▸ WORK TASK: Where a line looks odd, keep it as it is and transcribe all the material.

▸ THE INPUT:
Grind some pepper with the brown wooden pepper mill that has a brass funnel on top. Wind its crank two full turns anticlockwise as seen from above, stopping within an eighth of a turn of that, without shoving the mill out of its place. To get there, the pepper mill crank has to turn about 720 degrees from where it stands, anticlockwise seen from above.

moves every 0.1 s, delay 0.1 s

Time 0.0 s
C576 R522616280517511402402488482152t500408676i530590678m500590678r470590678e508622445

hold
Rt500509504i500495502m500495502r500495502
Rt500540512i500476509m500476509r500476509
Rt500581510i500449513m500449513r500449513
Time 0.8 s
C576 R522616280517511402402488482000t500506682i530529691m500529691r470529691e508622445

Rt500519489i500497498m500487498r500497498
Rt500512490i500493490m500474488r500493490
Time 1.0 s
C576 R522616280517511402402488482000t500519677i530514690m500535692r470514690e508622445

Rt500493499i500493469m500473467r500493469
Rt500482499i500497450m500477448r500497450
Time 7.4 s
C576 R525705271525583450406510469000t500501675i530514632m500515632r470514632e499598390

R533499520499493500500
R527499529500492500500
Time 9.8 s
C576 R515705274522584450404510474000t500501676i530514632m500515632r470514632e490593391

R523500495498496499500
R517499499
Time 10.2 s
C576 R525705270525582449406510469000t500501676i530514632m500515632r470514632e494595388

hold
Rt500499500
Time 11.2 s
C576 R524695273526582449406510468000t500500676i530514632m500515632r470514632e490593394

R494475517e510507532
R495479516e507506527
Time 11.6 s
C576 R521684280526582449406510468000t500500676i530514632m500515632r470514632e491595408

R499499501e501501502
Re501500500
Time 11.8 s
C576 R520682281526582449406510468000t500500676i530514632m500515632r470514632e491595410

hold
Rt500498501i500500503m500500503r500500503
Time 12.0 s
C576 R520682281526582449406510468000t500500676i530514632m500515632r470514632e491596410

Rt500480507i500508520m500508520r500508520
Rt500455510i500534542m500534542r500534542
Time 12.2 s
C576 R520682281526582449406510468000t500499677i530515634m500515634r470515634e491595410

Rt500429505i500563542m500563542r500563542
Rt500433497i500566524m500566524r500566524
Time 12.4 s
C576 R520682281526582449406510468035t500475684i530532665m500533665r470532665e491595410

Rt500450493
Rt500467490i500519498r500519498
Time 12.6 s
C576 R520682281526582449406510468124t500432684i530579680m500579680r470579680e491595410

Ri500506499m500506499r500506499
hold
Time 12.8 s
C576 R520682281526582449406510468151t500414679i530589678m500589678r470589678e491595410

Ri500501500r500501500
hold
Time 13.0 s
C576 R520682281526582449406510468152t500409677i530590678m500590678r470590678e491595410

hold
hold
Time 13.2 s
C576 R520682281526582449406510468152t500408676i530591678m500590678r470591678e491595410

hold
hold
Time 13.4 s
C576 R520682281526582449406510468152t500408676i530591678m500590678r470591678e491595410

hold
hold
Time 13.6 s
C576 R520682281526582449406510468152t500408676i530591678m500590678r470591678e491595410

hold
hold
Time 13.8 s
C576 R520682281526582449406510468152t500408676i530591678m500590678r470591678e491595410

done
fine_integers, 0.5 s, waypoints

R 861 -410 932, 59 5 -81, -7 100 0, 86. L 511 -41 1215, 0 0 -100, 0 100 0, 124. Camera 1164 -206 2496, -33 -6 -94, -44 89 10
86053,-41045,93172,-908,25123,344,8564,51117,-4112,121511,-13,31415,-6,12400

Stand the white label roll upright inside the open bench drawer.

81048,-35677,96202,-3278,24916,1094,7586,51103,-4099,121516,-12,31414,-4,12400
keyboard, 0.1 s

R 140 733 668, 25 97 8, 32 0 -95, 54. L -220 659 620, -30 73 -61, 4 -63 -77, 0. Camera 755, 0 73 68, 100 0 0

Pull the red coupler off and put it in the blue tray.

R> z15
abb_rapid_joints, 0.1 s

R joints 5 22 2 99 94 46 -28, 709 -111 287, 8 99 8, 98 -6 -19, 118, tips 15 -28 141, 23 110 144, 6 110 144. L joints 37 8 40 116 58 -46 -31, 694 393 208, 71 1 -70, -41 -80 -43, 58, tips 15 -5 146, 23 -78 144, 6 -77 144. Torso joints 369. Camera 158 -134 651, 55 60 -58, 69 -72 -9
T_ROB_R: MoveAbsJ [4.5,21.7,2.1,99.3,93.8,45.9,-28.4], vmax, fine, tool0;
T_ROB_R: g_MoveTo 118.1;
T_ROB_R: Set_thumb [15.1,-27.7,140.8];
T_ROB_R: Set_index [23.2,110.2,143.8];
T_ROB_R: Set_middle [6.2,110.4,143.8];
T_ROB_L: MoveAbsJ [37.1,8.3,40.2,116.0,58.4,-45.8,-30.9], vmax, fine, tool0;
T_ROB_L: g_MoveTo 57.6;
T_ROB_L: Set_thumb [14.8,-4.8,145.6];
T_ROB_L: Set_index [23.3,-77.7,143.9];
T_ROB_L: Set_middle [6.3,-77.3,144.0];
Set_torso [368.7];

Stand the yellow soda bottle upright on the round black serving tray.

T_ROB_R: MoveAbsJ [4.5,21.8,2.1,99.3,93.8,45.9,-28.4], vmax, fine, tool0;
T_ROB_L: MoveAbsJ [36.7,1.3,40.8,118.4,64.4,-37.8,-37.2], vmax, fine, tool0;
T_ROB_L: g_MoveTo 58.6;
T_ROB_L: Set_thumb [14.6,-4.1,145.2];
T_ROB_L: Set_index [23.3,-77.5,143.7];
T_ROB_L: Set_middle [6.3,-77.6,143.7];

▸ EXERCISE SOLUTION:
Grind some pepper with the brown wooden pepper mill that has a brass funnel on top. Wind its crank two full turns anticlockwise as seen from above, stopping within an eighth of a turn of that, without shoving the mill out of its place. To get there, the pepper mill crank has to turn about 720 degrees from where it stands, anticlockwise seen from above.

moves every 0.1 s, delay 0.1 s

Time 0.0 s
C576 R522616280517511402402488482152t500408676i530590678m500590678r470590678e508622445

hold
Rt500509504i500495502m500495502r500495502
Rt500540512i500476509m500476509r500476509
Rt500581510i500449513m500449513r500449513
Time 0.8 s
C576 R522616280517511402402488482000t500506682i530529691m500529691r470529691e508622445

Rt500519489i500497498m500487498r500497498
Rt500512490i500493490m500474488r500493490
Time 1.0 s
C576 R522616280517511402402488482000t500519677i530514690m500535692r470514690e508622445

Rt500493499i500493469m500473467r500493469
Rt500482499i500497450m500477448r500497450
Time 7.4 s
C576 R525705271525583450406510469000t500501675i530514632m500515632r470514632e499598390

R533499520499493500500
R527499529500492500500
Time 9.8 s
C576 R515705274522584450404510474000t500501676i530514632m500515632r470514632e490593391

R523500495498496499500
R517499499
Time 10.2 s
C576 R525705270525582449406510469000t500501676i530514632m500515632r470514632e494595388

hold
Rt500499500
Time 11.2 s
C576 R524695273526582449406510468000t500500676i530514632m500515632r470514632e490593394

R494475517e510507532
R495479516e507506527
Time 11.6 s
C576 R521684280526582449406510468000t500500676i530514632m500515632r470514632e491595408

R499499501e501501502
Re501500500
Time 11.8 s
C576 R520682281526582449406510468000t500500676i530514632m500515632r470514632e491595410

hold
Rt500498501i500500503m500500503r500500503
Time 12.0 s
C576 R520682281526582449406510468000t500500676i530514632m500515632r470514632e491596410

Rt500480507i500508520m500508520r500508520
Rt500455510i500534542m500534542r500534542
Time 12.2 s
C576 R520682281526582449406510468000t500499677i530515634m500515634r470515634e491595410

Rt500429505i500563542m500563542r500563542
Rt500433497i500566524m500566524r500566524
Time 12.4 s
C576 R520682281526582449406510468035t500475684i530532665m500533665r470532665e491595410

Rt500450493
Rt500467490i500519498r500519498
Time 12.6 s
C576 R520682281526582449406510468124t500432684i530579680m500579680r470579680e491595410

Ri500506499m500506499r500506499
hold
Time 12.8 s
C576 R520682281526582449406510468151t500414679i530589678m500589678r470589678e491595410

Ri500501500r500501500
hold
Time 13.0 s
C576 R520682281526582449406510468152t500409677i530590678m500590678r470590678e491595410

hold
hold
Time 13.2 s
C576 R520682281526582449406510468152t500408676i530591678m500590678r470591678e491595410

hold
hold
Time 13.4 s
C576 R520682281526582449406510468152t500408676i530591678m500590678r470591678e491595410

hold
hold
Time 13.6 s
C576 R520682281526582449406510468152t500408676i530591678m500590678r470591678e491595410

hold
hold
Time 13.8 s
C576 R520682281526582449406510468152t500408676i530591678m500590678r470591678e491595410

done
fine_integers, 0.5 s, waypoints

R 861 -410 932, 59 5 -81, -7 100 0, 86. L 511 -41 1215, 0 0 -100, 0 100 0, 124. Camera 1164 -206 2496, -33 -6 -94, -44 89 10
86053,-41045,93172,-908,25123,344,8564,51117,-4112,121511,-13,31415,-6,12400

Stand the white label roll upright inside the open bench drawer.

81048,-35677,96202,-3278,24916,1094,7586,51103,-4099,121516,-12,31414,-4,12400
keyboard, 0.1 s

R 140 733 668, 25 97 8, 32 0 -95, 54. L -220 659 620, -30 73 -61, 4 -63 -77, 0. Camera 755, 0 73 68, 100 0 0

Pull the red coupler off and put it in the blue tray.

R> z15
abb_rapid_joints, 0.1 s

R joints 5 22 2 99 94 46 -28, 709 -111 287, 8 99 8, 98 -6 -19, 118, tips 15 -28 141, 23 110 144, 6 110 144. L joints 37 8 40 116 58 -46 -31, 694 393 208, 71 1 -70, -41 -80 -43, 58, tips 15 -5 146, 23 -78 144, 6 -77 144. Torso joints 369. Camera 158 -134 651, 55 60 -58, 69 -72 -9
T_ROB_R: MoveAbsJ [4.5,21.7,2.1,99.3,93.8,45.9,-28.4], vmax, fine, tool0;
T_ROB_R: g_MoveTo 118.1;
T_ROB_R: Set_thumb [15.1,-27.7,140.8];
T_ROB_R: Set_index [23.2,110.2,143.8];
T_ROB_R: Set_middle [6.2,110.4,143.8];
T_ROB_L: MoveAbsJ [37.1,8.3,40.2,116.0,58.4,-45.8,-30.9], vmax, fine, tool0;
T_ROB_L: g_MoveTo 57.6;
T_ROB_L: Set_thumb [14.8,-4.8,145.6];
T_ROB_L: Set_index [23.3,-77.7,143.9];
T_ROB_L: Set_middle [6.3,-77.3,144.0];
Set_torso [368.7];

Stand the yellow soda bottle upright on the round black serving tray.

T_ROB_R: MoveAbsJ [4.5,21.8,2.1,99.3,93.8,45.9,-28.4], vmax, fine, tool0;
T_ROB_L: MoveAbsJ [36.7,1.3,40.8,118.4,64.4,-37.8,-37.2], vmax, fine, tool0;
T_ROB_L: g_MoveTo 58.6;
T_ROB_L: Set_thumb [14.6,-4.1,145.2];
T_ROB_L: Set_index [23.3,-77.5,143.7];
T_ROB_L: Set_middle [6.3,-77.6,143.7];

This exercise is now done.